By Catherine S Valente /Manila Times
Two members of President Rodrigo Duterte’s cabinet and at least 200 other government officials are being investigated for alleged corruption, the Presidential Anti-Corruption Commission (PACC) said yesterday.
PACC Commissioner Greco Belgica vowed to show “no-mercy” in the commission’s campaign to curb corruption.
Belgica said the investigations were prompted by complaints received by the commission early this year.
“Complaints have been filed so we are duty bound to investigate. They are secretaries, two of them, cabinet rank,” he said in a news briefing in Malacanang.
But he declined to identify the cabinet officials, emphasising that the existence of complaints does not mean the two secretaries are guilty of corruption.
“The investigation doesn’t mean they’re already guilty. So it’s unfair to mention them and make them appear corrupt…Just because a case was filed against you doesn’t mean you’re already guilty,” Belgica said.
He added the concerned officials were accused of violating Republic Act 3019 or the “Anti-Graft and Corrupt Practices Act” in February.
“It’s not bribery,” the PACC official said, without giving other details.
The officials have been co-operative with the PACC’s probe, which he said was nearing completion.
He said the findings would be submitted to President Duterte and the Office of the Ombudsman.
“Our investigation cannot be revealed to the public until it has been submitted to the president. The president decides on it and then it can be opened to the public,” Belgica told reporters.
He said Transportation Secretary Arthur Tugade has offered to be placed under lifestyle check, and expressed hope other cabinet officials would do the same.
“He offered to be the first. He offered to open his bank accounts. King Arthur is really different,” he said.
Belgica added that it would also be “honourable” for other cabinet members and officials in the executive branch to volunteer to undergo a lifestyle check.
“I’m not forcing them; it’s their choice. If they do that, that will be honourable,” he said.
“It’s good if everyone will volunteer so we will have moral ascendancy in governance,” Belgica added.
Aside from the two cabinet secretaries, 200 government officials will also be subjected to lifestyle checks, including those from the Department of Environment and Natural Resources, Department of Public Works and Highways and Bureau of Internal Revenue.
The three government agencies, Belgica said, have been the subject of the most number of corruption complaints filed before the PACC.
“Let it be known that we will show no mercy against corrupt officials. We will file cases, we will make them go through the process,” he said.
“At the same time, we will recognise and acknowledge offices and agencies that are really working very hard and meeting the target of the president for us to give a better/comfortable life for our people,” he added.

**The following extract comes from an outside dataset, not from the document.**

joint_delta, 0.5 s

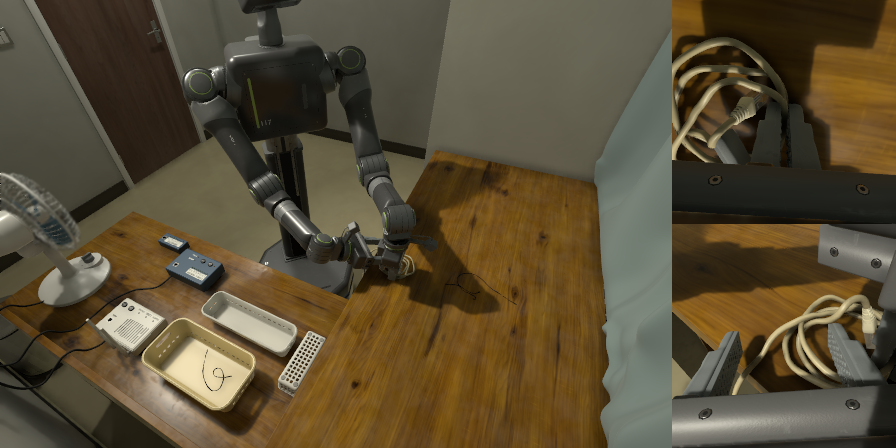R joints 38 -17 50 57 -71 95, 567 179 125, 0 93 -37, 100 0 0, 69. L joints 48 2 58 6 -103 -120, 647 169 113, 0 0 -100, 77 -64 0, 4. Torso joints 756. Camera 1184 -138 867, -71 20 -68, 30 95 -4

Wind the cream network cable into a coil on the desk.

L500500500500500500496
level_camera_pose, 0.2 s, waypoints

Meanwhile, Belgica said a total of 2,500 complaints have been submitted to the PACC, of which 1,000 were “acted upon.”
Some 1,200 cases, however, presented no evidence, he added.
“We are evidence-based… If the officer denies it and we don’t have evidence, then case is closed,” Belgica said.
To better respond to citizens’ complaints on corruption and red tape, the PACC has formed a “super response team” with the Anti-Red Tape Authority (ARTA) and the 8888 complaint centre.
The ARTA is headed by Belgica’s brother, Jeremiah Belgica.
“We have all now come together to receive reports against corruption, red tape and to address the concerns and hold accountable erring officials,” Belgica said.
“So with ARTA, the agencies and people that do not respond will be investigated and if evidence warrant, cases will be filed against them. This is a co-ordination meeting that we did with the PNP (Philippine National Police) that I will discuss in a while,” he added.
The PACC, created by the president in 2017, is authorised to conduct an investigation on alleged corruption involving officials in the executive branch.
It can recommend the filing of complaints against officials before the Office of the Ombudsman.
Belgica also vowed to complete its “lifestyle check” on former and current officials of the Philippine Charity Sweepstakes Office (PCSO) by November.
Some 15 top officials of the PCSO were being investigated, including 10 named by the president, who flagged alleged “massive corruption” in the agency.
“Two to three months (we will complete the lifestyle check); PCSO probe will be finished first,” Belgica said.
Among those being investigated, he added, were former PCSO general manager Alexander Balutan and incumbent board member Sandra Cam.
Board members were included in the probe because they supposedly created policies that allowed corruption to thrive in the agency.